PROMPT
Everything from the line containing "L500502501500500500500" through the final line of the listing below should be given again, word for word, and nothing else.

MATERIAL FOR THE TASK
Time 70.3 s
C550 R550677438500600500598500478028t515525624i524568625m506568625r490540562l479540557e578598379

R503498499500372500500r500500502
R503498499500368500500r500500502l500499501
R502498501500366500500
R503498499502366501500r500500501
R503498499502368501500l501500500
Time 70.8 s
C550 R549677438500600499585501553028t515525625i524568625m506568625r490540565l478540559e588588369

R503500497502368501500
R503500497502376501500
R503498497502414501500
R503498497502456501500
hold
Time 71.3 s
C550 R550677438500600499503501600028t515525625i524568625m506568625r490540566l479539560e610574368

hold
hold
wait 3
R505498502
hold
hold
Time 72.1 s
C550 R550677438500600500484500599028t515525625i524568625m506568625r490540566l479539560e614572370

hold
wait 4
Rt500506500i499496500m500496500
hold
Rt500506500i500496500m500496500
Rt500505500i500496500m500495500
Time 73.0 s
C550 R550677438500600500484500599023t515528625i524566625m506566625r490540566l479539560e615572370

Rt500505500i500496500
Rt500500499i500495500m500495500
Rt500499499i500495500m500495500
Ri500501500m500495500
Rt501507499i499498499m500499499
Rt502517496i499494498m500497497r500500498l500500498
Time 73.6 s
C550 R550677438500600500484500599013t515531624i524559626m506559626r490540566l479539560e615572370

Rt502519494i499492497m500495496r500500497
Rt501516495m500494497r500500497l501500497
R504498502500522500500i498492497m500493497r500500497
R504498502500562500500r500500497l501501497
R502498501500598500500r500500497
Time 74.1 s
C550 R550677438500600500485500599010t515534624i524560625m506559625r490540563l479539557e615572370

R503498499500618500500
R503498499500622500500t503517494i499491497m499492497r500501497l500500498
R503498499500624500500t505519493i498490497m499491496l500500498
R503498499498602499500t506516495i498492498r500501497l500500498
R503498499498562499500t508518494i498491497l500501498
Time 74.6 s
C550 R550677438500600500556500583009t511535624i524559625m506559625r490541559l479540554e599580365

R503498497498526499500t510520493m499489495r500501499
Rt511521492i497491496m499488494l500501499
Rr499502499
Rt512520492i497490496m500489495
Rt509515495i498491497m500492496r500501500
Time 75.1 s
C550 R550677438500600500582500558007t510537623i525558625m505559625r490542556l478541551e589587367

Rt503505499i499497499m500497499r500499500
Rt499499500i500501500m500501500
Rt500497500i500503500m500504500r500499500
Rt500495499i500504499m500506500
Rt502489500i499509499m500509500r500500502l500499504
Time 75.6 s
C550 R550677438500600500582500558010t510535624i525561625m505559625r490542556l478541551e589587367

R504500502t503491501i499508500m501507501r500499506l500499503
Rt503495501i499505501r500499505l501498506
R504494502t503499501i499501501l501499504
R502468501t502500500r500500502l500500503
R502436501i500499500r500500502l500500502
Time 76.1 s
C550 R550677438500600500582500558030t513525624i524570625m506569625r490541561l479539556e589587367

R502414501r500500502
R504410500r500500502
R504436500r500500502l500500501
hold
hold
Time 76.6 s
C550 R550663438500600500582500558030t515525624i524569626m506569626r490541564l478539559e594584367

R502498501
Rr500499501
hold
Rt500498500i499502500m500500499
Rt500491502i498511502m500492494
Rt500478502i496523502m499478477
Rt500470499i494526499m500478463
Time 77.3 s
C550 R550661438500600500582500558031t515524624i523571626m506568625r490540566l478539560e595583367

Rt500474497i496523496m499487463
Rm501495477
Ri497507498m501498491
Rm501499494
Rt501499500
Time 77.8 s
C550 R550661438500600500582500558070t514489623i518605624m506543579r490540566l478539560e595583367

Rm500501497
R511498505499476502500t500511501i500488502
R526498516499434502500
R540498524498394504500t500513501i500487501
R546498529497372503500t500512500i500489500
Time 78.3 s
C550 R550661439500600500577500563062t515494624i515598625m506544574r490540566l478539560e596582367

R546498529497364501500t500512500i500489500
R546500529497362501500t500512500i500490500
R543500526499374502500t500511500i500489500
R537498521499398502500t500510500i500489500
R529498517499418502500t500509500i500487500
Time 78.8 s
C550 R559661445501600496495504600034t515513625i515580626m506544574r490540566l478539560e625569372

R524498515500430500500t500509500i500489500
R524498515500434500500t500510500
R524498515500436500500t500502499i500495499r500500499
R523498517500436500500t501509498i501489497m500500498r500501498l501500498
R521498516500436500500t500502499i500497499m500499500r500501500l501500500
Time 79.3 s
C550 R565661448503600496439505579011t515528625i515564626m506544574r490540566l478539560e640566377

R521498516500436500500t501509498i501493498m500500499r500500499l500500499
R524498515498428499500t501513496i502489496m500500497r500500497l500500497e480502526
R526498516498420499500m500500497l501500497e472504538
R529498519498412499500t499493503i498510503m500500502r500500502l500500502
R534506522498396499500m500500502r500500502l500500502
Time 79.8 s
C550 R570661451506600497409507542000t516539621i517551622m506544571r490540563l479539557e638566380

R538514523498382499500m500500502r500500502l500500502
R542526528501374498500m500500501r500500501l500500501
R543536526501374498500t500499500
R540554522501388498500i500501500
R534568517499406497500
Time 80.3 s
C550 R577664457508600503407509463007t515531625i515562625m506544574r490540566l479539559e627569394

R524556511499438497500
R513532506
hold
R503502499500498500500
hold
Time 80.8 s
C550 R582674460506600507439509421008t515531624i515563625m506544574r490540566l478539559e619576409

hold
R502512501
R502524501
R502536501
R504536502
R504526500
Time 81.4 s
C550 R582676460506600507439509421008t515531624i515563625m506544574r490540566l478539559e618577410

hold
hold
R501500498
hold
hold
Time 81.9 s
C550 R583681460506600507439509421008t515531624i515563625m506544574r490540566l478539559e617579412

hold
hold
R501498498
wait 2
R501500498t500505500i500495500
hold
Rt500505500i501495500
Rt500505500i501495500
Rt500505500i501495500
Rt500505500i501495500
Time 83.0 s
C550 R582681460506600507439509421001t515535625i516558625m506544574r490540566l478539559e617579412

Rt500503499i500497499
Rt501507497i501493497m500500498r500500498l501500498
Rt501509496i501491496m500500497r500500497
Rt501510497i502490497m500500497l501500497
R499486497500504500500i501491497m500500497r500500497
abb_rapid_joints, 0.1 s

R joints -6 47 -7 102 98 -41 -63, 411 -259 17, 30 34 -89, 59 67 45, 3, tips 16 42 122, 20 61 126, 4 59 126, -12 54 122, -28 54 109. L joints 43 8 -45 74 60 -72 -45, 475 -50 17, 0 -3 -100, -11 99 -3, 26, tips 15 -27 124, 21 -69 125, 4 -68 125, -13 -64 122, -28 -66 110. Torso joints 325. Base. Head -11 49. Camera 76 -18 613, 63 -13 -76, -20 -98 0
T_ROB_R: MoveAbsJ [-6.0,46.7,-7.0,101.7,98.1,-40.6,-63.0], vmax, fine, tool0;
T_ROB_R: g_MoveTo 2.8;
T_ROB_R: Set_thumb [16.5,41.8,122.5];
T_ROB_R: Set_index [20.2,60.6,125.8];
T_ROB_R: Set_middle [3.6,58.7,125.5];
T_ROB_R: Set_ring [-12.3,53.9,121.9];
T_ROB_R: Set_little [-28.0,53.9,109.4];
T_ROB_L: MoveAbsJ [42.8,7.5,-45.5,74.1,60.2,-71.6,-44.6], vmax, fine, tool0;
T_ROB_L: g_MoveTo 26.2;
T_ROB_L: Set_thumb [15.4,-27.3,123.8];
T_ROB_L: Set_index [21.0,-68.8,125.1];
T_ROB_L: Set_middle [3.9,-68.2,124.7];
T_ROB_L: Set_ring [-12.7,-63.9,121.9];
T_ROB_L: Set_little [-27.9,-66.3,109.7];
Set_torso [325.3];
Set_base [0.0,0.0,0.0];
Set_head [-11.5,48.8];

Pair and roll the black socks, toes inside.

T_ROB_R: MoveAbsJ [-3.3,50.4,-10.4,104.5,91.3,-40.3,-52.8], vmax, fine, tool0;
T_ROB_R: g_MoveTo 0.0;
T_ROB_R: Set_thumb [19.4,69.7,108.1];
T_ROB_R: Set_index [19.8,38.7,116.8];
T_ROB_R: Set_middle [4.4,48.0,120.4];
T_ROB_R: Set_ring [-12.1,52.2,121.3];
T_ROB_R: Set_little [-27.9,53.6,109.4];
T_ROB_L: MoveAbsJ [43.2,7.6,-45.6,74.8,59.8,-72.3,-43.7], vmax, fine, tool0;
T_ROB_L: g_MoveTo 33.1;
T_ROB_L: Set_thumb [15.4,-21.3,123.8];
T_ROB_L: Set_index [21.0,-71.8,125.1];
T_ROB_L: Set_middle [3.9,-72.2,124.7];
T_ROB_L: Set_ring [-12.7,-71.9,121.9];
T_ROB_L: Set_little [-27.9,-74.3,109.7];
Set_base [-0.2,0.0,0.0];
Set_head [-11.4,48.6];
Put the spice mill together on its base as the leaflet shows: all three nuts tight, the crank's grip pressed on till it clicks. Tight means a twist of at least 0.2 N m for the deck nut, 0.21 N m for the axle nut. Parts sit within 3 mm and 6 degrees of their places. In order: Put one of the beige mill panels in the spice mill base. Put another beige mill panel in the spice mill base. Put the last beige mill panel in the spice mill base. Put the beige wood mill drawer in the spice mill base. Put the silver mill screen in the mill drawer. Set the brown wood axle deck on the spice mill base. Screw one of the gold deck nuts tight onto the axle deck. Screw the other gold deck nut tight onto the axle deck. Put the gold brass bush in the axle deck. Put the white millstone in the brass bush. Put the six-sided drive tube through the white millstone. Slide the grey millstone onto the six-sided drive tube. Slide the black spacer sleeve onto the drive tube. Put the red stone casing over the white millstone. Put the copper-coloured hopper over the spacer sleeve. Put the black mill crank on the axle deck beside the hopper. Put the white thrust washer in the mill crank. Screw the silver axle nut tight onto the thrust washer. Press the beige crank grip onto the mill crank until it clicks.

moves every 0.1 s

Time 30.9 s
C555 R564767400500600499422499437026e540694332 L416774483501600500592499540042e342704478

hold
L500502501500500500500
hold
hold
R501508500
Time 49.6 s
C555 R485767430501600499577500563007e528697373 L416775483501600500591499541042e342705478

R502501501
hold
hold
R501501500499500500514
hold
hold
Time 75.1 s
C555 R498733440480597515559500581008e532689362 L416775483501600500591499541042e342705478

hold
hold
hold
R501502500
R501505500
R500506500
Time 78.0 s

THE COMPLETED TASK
L500502501500500500500
hold
hold
R501508500
Time 49.6 s
C555 R485767430501600499577500563007e528697373 L416775483501600500591499541042e342705478

R502501501
hold
hold
R501501500499500500514
hold
hold
Time 75.1 s
C555 R498733440480597515559500581008e532689362 L416775483501600500591499541042e342705478

hold
hold
hold
R501502500
R501505500
R500506500
Time 78.0 s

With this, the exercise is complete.